「完了。」臧應紅雙膝落地,憤怒地仰起頭看著裴央。
果然,樓下房客找到房東抱怨漏水。房東帶人進屋處理一番,告知臧應紅需要支付七百美金的勞務費。
「你們訛……」裴央還想上前理論,被臧應紅一個手勢攔下來。臧應紅接下來對房東好說歹說,說了個五百美金的價格。
「怪不得你做不了訴訟業務。」房東一走,裴央便埋怨道:「瞧你這臨場應變能力……」
話音未落,她見臧應紅先前應對房東的滿面笑容瞬間消散,瞪著裴央惡狠狠道:「這錢你來付。」
「我沒錢。

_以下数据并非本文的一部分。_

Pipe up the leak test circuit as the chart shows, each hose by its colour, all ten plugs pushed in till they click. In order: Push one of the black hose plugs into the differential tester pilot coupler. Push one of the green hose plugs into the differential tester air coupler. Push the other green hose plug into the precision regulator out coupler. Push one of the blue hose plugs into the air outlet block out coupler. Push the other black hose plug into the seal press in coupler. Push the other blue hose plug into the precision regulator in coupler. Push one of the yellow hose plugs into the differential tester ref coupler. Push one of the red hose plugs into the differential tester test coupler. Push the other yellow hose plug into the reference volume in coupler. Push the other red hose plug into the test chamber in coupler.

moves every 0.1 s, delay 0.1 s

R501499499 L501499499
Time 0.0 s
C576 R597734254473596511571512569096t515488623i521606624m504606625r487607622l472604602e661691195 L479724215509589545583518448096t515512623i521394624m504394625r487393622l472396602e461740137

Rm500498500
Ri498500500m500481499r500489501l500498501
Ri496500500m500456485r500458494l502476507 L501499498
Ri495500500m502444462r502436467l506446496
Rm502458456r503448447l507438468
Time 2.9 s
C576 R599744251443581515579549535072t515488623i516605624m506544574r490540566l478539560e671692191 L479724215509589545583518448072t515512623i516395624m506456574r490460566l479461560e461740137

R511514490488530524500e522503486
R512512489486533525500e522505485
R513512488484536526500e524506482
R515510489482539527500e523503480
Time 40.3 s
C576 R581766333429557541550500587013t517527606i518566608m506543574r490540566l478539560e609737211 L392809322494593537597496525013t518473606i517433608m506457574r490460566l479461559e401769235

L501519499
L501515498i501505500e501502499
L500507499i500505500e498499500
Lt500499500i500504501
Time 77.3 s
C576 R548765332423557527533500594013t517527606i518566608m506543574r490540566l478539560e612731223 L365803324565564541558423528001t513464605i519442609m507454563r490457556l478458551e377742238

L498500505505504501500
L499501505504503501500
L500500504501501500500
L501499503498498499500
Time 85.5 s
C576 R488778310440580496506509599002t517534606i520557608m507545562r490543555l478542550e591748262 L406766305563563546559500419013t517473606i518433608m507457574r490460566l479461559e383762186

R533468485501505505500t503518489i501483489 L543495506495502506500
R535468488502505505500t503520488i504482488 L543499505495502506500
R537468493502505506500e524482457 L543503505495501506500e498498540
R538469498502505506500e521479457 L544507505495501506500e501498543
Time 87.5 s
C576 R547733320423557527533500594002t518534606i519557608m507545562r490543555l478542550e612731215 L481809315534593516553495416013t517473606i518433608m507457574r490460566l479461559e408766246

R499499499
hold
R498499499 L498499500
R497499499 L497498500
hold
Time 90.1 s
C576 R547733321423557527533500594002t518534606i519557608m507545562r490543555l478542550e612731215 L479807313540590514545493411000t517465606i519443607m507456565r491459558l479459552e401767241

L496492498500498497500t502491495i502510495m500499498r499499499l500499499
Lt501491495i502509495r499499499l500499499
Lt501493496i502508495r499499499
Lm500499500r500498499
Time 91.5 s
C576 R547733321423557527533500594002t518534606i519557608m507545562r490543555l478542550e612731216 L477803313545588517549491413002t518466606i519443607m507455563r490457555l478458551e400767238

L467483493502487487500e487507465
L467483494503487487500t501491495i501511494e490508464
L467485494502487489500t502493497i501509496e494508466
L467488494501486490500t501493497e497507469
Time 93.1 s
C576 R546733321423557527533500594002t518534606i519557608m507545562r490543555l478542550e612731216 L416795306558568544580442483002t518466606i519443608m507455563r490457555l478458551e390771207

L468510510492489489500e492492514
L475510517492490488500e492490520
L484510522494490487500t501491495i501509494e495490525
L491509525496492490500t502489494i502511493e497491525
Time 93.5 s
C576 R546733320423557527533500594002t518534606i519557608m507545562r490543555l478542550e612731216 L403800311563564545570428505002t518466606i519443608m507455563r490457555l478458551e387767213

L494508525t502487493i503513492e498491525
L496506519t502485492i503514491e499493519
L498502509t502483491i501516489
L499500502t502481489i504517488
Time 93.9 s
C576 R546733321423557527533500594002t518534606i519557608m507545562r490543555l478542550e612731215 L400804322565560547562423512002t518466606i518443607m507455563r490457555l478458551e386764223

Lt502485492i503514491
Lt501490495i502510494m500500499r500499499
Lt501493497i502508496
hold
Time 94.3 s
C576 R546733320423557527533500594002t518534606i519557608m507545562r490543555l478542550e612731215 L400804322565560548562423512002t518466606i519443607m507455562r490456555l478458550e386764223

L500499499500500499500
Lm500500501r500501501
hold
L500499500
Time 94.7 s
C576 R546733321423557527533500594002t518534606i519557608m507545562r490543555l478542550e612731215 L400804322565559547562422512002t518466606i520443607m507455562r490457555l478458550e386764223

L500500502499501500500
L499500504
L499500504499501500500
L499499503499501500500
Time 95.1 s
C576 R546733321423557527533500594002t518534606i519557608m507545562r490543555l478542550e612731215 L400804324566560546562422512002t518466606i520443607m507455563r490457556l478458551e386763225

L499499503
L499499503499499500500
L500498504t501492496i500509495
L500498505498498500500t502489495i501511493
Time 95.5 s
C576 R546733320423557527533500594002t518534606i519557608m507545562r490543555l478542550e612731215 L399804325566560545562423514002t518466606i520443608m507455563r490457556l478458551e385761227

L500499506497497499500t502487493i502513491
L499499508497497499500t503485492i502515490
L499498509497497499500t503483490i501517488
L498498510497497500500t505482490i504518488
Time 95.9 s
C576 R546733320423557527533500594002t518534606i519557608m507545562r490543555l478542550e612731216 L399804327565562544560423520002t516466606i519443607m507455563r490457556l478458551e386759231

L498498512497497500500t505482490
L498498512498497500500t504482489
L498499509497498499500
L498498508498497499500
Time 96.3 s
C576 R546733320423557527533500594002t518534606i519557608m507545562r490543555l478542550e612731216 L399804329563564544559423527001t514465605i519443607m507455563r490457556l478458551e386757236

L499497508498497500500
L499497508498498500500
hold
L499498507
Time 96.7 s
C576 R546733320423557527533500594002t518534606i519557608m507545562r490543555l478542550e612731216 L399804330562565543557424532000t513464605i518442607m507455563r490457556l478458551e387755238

」裴央無奈地往椅子上一靠:「我的美元帳戶全被凍結了。我連住賓館的錢都沒有,不然誰想住你這兒?」
「我讓你住我這客廳,夠意思了,嗯?」臧應紅把裴央的內衣、外套、坎肩、包包一件一件地往椅子裡的裴央懷裡丟:「欠、債、還、錢。那沈亦呢?他的帳戶也被凍結了?讓他給你錢!」
裴央低下頭,她不大清楚沈亦的財務狀況。
他們結婚那一年,裴央二十五歲,剛從mBa畢業。這個金光燦燦的學歷來自波士頓一個派頭挺大的私立大學。但裴央的實習經歷、學業背景幾乎均是徒有其表的裝飾,一切都來自於她那位在商界叱吒風雲的父親,裴長宇。
她嫁給沈亦之前,父母養著她。
結婚之後,裴長宇提攜沈亦,由沈亦養著她。
沈亦這一路走得既穩且快。他從弗洛斯的金融諮詢起步,每兩到三年換一個部門,頭銜也一步步攀升,興市場股票研究Vp、主題式策略投資總監……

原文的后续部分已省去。